Les Égyptiens votent depuis samedi matin pour la deuxième phase d'un référendum sur un projet de constitution controversé voulu par le président Mohamed Morsi et les islamistes.

Avant même l'ouverture des bureaux de vote, des queues se sont formées devant plusieurs écoles à travers les 17 territoires administratifs concernés par cette dernière phase de scrutin.

L'opération de vote se déroule dans le calme, mais l'opposition rapporte des irrégularités et une ouverture tardive de certains bureaux de vote. Elle y voit une manoeuvre des autorités pour décourager les opposants au projet de constitution.

Comme la semaine dernière, les bureaux de vote resteront ouverts jusqu'à 23 h au lieu de 19 h, ont décidé les autorités.

Vendredi, à quelques heures de la consultation, des affrontements ont eu lieu à Alexandrie. Des milliers d'islamistes, favorables au président Mohamed Morsi, et des opposants se sont lancé des pierres après la grande prière du vendredi.

Quelque 26 millions d'électeurs sont appelés à se prononcer à leur tour sur le texte inspiré de la charia, largement rejeté par l'opposition. Il s'agit d'un scrutin sous haute tension, surveillé par 250 000 policiers et militaires.

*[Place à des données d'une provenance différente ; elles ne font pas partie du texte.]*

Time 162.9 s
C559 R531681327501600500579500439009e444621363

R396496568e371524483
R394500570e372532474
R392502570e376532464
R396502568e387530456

Les partisans et opposants à la constitution ont manifesté vendredi dans les provinces qui votent samedi. Les islamistes espèrent obtenir un appui écrasant. Lors du premier tour du scrutin, le vote en faveur de la constitution avait remporté 57 % des suffrages, selon des résultats non officiels.

L'opposition est d'ores et déjà convaincue que des fraudes émailleront le scrutin. Le Front du salut national a déposé plusieurs plaintes pour irrégularités à l'issue du premier tour, mais la commission électorale n'en a pratiquement pas tenu compte.

L'inconnue demeure aussi sur le nombre de magistrats qui surveillent les opérations de vote, après l'annonce de la plupart des juges et procureurs qu'ils boycottent le référendum. La Constitution intérimaire exige la supervision de chaque bureau de vote par un magistrat pour valider le scrutin.

Dans la nuit, la présidence de la République a annoncé que le président Morsi avait approuvé la nomination de 90 personnalités au Conseil consultatif qui héritera du pouvoir législatif en cas d'adoption de la constitution. Aucun membre de l'opposition ne figure sur cette liste.